“I just saw a big snapping turtle pull another baby mallard underwater on the pond in my backyard!” 

These were the first desperate words I heard after answering the phone at the nature center I worked at for many years. 

Without pausing for a breath the distraught caller went on, “Oh what can I do?! There were originally 9 ducklings in the bunch and it seems that every few days another one disappears. And now another one is killed! Only three remaining!”

I paused before responding. I knew she was looking for sympathy and a solution to put a halt to the murders, but I was going to try a different route.

“As hard as that is to watch,” I told her, “you are lucky to witness a predator catch its prey. And did you say there are three left?”

She exhaled a sad, drawn out “Yes.”

“Wow,” I exclaimed, “that’s terrific!” There was silence on the other end but I could almost hear the puzzled look of horror.

I continued, “Let’s assume the three remaining continue to mature and live for a year. One will replace its mother and one will replace its father and that means there is one extra, a fifty percent increase in the family population.” I was on a roll. “That’s fantastic! To experience a fifty percent growth rate is very rare.”

I gave her room to respond. And after a moment I heard a softer toned, “Really?”

“Absolutely. Most baby animals are born to be food. Like it or not the future of predators depends on the death of their prey.”

Another pause before she responded, “So if I heard you correctly, if the remaining three ducklings survive that will be unusual and considered a success for the population of mallards?”

“Yes.”

“Well thanks for your information. But I still don’t like to watch baby ducks die.”

It is a common survival strategy for a particular species to have large numbers of offspring. Generally the greater number of eggs or young indicate their vulnerability to high losses through predation, bad weather, food shortages and so on.

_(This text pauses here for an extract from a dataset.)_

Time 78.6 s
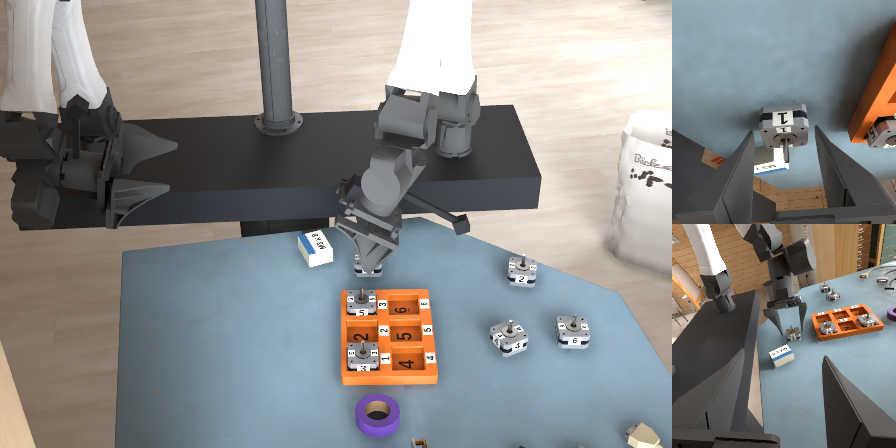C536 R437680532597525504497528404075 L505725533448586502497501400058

A wild female monarch butterfly will lay 100 to 300 eggs in her life with a survival rate of 2-10% living to maturity. For the sake of example, let’s say the monarch that is flitting around laying her eggs here and there on the milkweed leaves lays a total of 100 eggs. (Incidentally, everyone should have a milkweed patch.) That means we can expect anywhere from 2 to 10 mature butterflies will survive to maturity from her output of 100 eggs.

Consider a bluegill sunfish. In the Upper Midwest a mature female might lay 6,000 – 18,000 eggs in one or more nests. Sometimes none of those eggs survive but usually enough reach breeding age. This allows more human kid-predators a chance to learn the joys of watching the jiggle of a bobber and catching fish. 

Humans, those irascible critters that continue to foul their own nests by denigrating the very natural systems that assure their survival, do not bear large litters. However, like other animals that bear one to three young, such as deer, bear, whales, eagles and albatrosses, the chances of their young reaching maturity is much higher. With few young to care for, more attention and resources can be offered for their survival. 

Last week, while hunting wild turkeys, I stepped quietly into the woods to begin calling. I paused and in that moment of stillness, a hen turkey exploded only a few feet from me.

My stopping had flushed her off her nest. In her haste she had kicked one of the eggs out of the nest so I leaned down and tucked it among the others. I counted 15 eggs. I have never seen a turkey nest with this many eggs; though they average a dozen eggs per clutch.

Now some of you might gasp because I touched the egg. As youngsters many of us learned “Never touch a birds egg or it might abandon the nest.” While that is good advice, it has nothing to do with your scent on the egg.  Birds are not going to abandon if you touch the egg, but some birds, such as loons might abandon their nest just because the nesting site has been disturbed. 

Quietly, I left the nest site. In a few minutes I heard an out-of-sight hen giving an alarm call. I suspect this was the mother of the eggs that I had just left. 

And like a snapping turtle, I moved with stealth looking for the father of some of those eggs.